Thanks for the reply.

Yes. I meant the status page.

No issue with leaving it in monitoring. The issue is it never turned to “partial outage” or “outage” at any time.

So I genuinely don’t know if engineering is aware that a subset had outage - and therfore don’t know if our outage issue is an unknown secondary issue which needs to be raised separately. Latency is not the same issue as 503 / 500 status.

Hi folks, and thanks for the thoughtful and reasonable feedback you’ve provided. We especially appreciate the folks who can be kind to our Support staff even when things are going wrong.

I run the Support team at Netlify and we are in charge of customer communications during incidents. Perry is a leader on my team so everything the’ve said also reflects my opinion. Nonetheless, I take full responsibility for what was said and its impact on you and your business. I do want to start with an apology for the problematic messaging and spotty updates on this incident, and also for the increased frequency of incidents in the past month which is also reflected on our statuspage. I take personal ownership in how our service (both customer service, and our web hosting and other features) works, and I am truly, personally sorry for the impact that this had on your websites and businesses.

One of our company values is transparency, and that’s why we both have a status page and have conversations like this in public. I really and truly appreciate your feedback on the wording and do understand that it didn’t reflect your observed reality. We are not trying to hide anything, but as we could tell from our monitors and logs, the impact was truly partial across all of our services - many requests were served correctly, and some websites were served perfectly at all times due to the nature of our CDN. We attempted to reflect that status while we wrote messaging. It would have been incorrect to say that everything was completely down, because it wasn’t - the majority of our frequently served content is cached at the CDN edge and that cache continued to be served correctly. Our team is aware that yes, the impact was much higher for some customers than others, and we made the call to use generic “one size fits most” wording in the moment, which I understand is the cause of much of the dissatisfaction in this thread. We will work to improve this!

So, how will we do better in the future? We have a few plans:

  1. For this and every impactful incident we have, there is always a company-wide learning review meeting during which we discuss not only what went wrong, but what we can improve and how we have worked to prevent the same problem from resurfacing. I bring feedback like what has been provided in this thread (and via twitter, and via our helpdesk) to these meetings, so your voice will be heard.
  2. As Perry mentioned, I have added a discussion point to our scheduled learning review for this incident, about how we can better (more obviously and from your point of view, correctly) classify this impact in future incidents. But, I do see your point that it seemed like “much more than a degradation” from your point of view and we can and will do better!
  3. We are always open to your suggestions. There have been some good ones in this thread but if you think “gee, if only they’d do X that nobody has mentioned yet, everything would be so much better!”: please let us know that feedback. Another one of our company values is that the best idea can come from anywhere, including our customers, so I would be happy to discuss further your suggestions for improving this and related processes in the future. I can assure you that “improve service stability” is already on the list as a top priority, so we are probably looking more at suggestions around communications than anything else, but feel free to post other ideas and we will pass them on to the relevant teams on your behalf.

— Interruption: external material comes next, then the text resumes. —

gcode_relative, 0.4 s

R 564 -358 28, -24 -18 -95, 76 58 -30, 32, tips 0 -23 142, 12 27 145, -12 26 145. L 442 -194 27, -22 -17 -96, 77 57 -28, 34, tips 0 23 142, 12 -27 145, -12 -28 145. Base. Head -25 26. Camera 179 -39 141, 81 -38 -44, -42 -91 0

I want to close by echoing what Perry had to say earlier, that this is not the level of service we intend to provide, and assure you that we are working to improve both stability and our communications with customers around problems when we miss the mark.

Please let me know if you have any remaining concerns or suggestions, and my team will be happy to discuss further and ensure that other stakeholders and decision makers in the business see any feedback which could help us improve in the future.

5 Likes

The one thing I am missing here is: “We will make sure to send out AT LEAST an email to all affected customers, the moment it’s clear that sites are down”

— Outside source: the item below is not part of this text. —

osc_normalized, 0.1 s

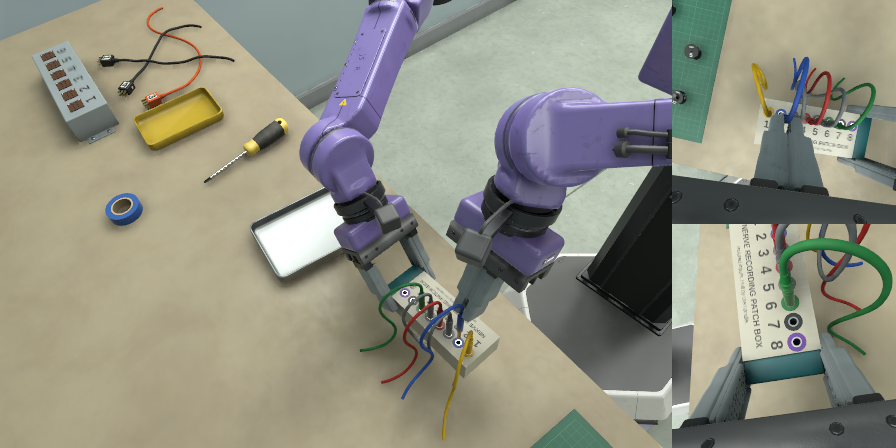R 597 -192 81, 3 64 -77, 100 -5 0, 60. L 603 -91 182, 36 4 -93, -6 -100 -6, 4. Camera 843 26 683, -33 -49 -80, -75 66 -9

Hi @fool thank you for the thorough explanation.

Is it possible that there’s a gap in the logging - e.g. containers that didn’t start didn’t produce logs, or a service-connection bug stopped logs from being transported?

This would explain the gap between what you describe and what we observed.

We saw 100% of requests fail with 500-series errors (for hours).

Regarding the frustration: imagine your site goes down and your carrier refuses to acknowledge even in hindsight there is a downtime incident.

This is why I think there were failure modes you didn’t see in your charts.

Could you tell me what sort of site you have? The impact as I understand it was more about “what your site layout is” - do you use proxying, or functions? password protection? On demand builders? Is your site used constantly (and thus would be in cache), or rarely (and thus, would be uncached content with which we were struggling)?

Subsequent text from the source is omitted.